B80ユニットを搭載したプロトタイプの中でも最も有名な車は、ベントレー・マークⅤシャーシーを流用した“スコールド・キャット(Scald Cat=やけどしたネコ)”であろう。その名のとおり、まるでやけどしたネコのように速く走るほどの強烈なパフォーマンスを披露し、しばしば貸与されていた若き日のエディンバラ公を魅了したという。この試作車は、1944年にE.W.ロボサムが示した戦後R-R/ベントレーの新ラインナップ計画にて、ベントレー・ブランドの新たな最上級グランドトゥアラーとなることが期待されていた“シルヴァー・リプル”プロジェクトの基礎研究のためのものであった。
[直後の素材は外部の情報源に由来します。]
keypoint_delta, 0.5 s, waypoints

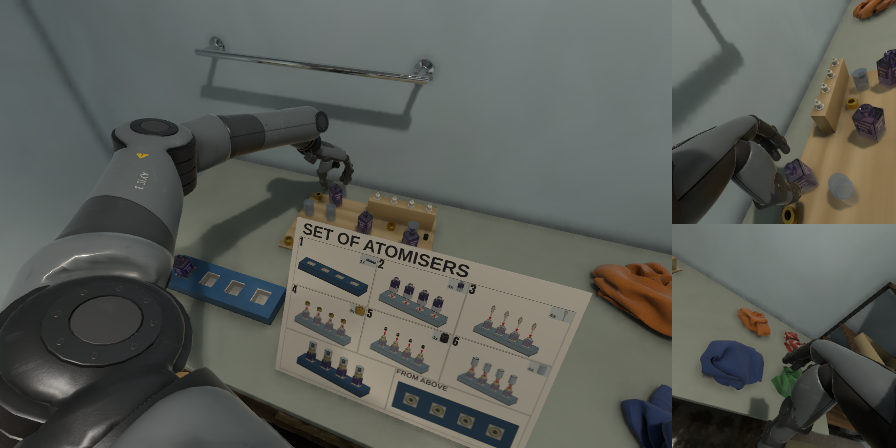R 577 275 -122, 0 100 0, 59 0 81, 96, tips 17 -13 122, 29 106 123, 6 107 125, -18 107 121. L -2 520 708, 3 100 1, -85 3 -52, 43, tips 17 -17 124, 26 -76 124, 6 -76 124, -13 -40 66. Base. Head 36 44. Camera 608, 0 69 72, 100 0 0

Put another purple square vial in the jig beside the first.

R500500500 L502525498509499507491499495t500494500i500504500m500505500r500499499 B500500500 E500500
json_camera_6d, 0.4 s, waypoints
ところが問題のスコールド・キャットでは、B80ストレート8エンジンのパワーがシャーシーのキャパシティを完全にオーバーしていた上に、過大なエンジン重量ゆえに、ハンドリングはベントレーの要求するレベルにまったく到達していなかったとされる。乗用車への転用を図るに当たってアルミブロック化も検討されたというが、メカニカルノイズをロールス・ロイスの求める基準値に収めることが不可能と判断、断念するに至ったという。結局スコールド・キャット、“そしてシルヴァー・リプル”プロジェクトはシリーズ生産化のためのプロセスに移されることなく、残念ながらワン・オフの試作のみに終わることになったのだ。
他方もう一つのプロトタイプは、ロールス・ロイスの戦後モデルとして開発・製作され、同社の社用車として公式行事などに使用されたという、7人乗りリムジーンの“ビッグ・バーサ(Big Bertha)”。そしてもう一つが、チーフエンジニアのE.W.ヒーヴス卿に貸与されていた“ビッグ・バーサ”のショートバージョン(5座トゥーリング・リムジーン)である。スコールド・キャットと同様に、残る二台のB80エンジン付きスペシャルR-Rもプロトタイプに終わったのだが、結果としては、のちのファンタムⅣの実質的なプロトタイプとなったと見て間違いあるまい。また、英国王室がファンタムⅣをオーダーした際には、スコールド・キャットを試乗したエディンバラ公の強い推挙があった可能性が高いだろう。
こうして10年以上の研究期間と、複数のプロトタイプを経て完成に至ったロールス・ロイス・ファンタムⅣは、ストレート8の専用パワーユニットとホイールベース145インチ(約3.7m)という巨大なサイズを除いてしまえば、シルヴァー・レイスに代表される1940-50年代ロールス・ロイスの文法を忠実にトレースしたモデルとなった。ラダーフレームのレイアウトはもちろんのこと、前ダブルウィッシュボーン/後リーフ・リジッドのサスペンションについても、シルヴァー・レイスと事実上共通のものとされていた。